The core of it is to only calculate cot(\i) when \i isn't 0, if it is, then print only \infty.

Code

\documentclass[border=5pt]{standalone}
\usepackage{tikz,siunitx}
\begin{document}
\sisetup{round-mode = places, round-precision = 3, table-format=2.3}
\begin{tikzpicture}
\fill[fill=gray!40] (-.5,31.3) rectangle (6.0,31.9);
\fill[fill=gray!40] (-.5,12.7) rectangle (.4,31.9);
\fill[fill=red!20]  (5.2,12.7) rectangle (6,31.3);
\draw[line width=2pt,latex-latex] (.4,12.7)--(.4,31.3)--(5.2,31.3);
\draw (0,31.6) node          {\bfseries $x$}
      (1,31.6) node[cyan]    {\bfseries $\sin x$}
    (2.2,31.6) node[magenta] {\bfseries $\cos x$}
    (3.4,31.6) node[blue]    {\bfseries $\tan x$}
    (4.6,31.6) node[violet]  {\bfseries $\cot x$};
\foreach \i in {0,...,45}{
    \pgfmathsetmacro{\j}{int(90-\i)}
    \pgfmathsetmacro{\s}{sin(\i)}
    \pgfmathsetmacro{\c}{cos(\i)}
    \pgfmathsetmacro{\t}{tan(\i)}
    \ifnum\i=0
      \def\ct{$\infty$}
    \else
      \def\ct{\pgfmathparse{cot(\i)}\tablenum{\pgfmathresult}}
    \fi
\draw (0,  31-.4*\i) node          {\bfseries \i}
      (1,  31-.4*\i) node[cyan]    {\num{\s}}
      (2.2,31-.4*\i) node[magenta] {\num{\c}}
      (3.4,31-.4*\i) node[blue]    {\num{\t}}
      (4.6,31-.4*\i) node[violet]  {\ct} % ←
      (5.6,31-.4*\i) node[red]     {\bfseries \j};

}
\fill[fill=red!20] (-.5,12.2) rectangle (6.0,12.8);
\draw[red, line width=2pt, latex-latex] (5.2,31.2)--(5.2,12.8)--(.5,12.8);
\draw (1  ,12.4) node[cyan]    {\bfseries $\cos x$}
      (2.2,12.4) node[magenta] {\bfseries $\sin x$}
      (3.4,12.4) node[blue]    {\bfseries $\cot x$}
      (4.6,12.4) node[violet]  {\bfseries $\tan x$}
      (5.6,12.4) node[red]     {\bfseries $x$};
\end{tikzpicture}
\end{document}

Output

Answer 3

I want to show off a more automatic approach on making such a table.

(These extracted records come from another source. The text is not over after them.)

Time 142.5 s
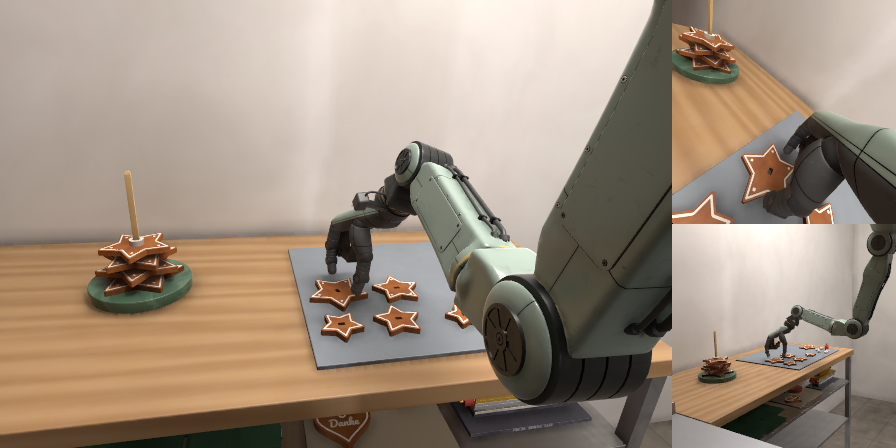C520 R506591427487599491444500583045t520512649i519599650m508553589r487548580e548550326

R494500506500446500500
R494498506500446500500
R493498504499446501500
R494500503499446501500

While I still think, it won't hurt anyone using an external tool to calculate the values and just pasting them into your document, we can also let them be calculated

• by PGFmath (with bad precision),
• by the PGF library fpu (with still bad precision),
• with the L3 xfp package (see Rmano's answer) (or similar packages) or, for example,
• with Lua when using LuaLaTeX.

Either way you choose you're going to adjust the \prntFormula macro a bit.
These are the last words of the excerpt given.